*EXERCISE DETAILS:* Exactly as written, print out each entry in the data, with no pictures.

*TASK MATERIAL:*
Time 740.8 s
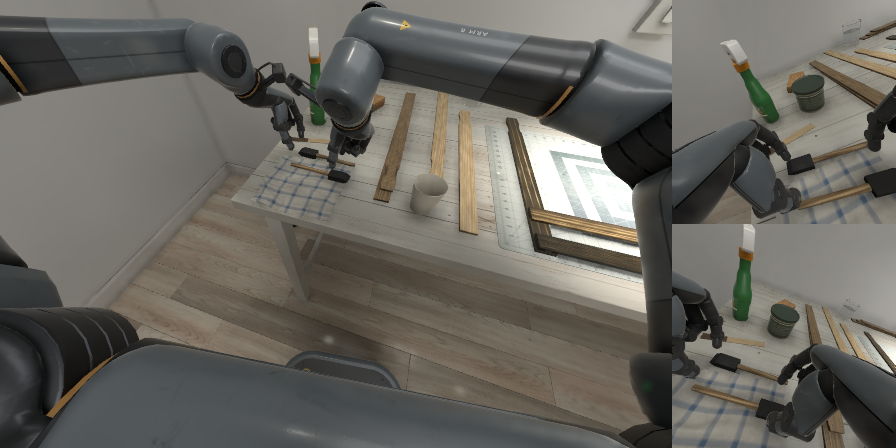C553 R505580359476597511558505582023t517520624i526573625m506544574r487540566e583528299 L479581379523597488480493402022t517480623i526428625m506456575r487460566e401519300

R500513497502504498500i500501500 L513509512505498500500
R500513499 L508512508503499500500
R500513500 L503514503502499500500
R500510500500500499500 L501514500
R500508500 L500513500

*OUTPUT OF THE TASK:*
Time 740.8 s
C553 R505580359476597511558505582023t517520624i526573625m506544574r487540566e583528299 L479581379523597488480493402022t517480623i526428625m506456575r487460566e401519300

R500513497502504498500i500501500 L513509512505498500500
R500513499 L508512508503499500500
R500513500 L503514503502499500500
R500510500500500499500 L501514500
R500508500 L500513500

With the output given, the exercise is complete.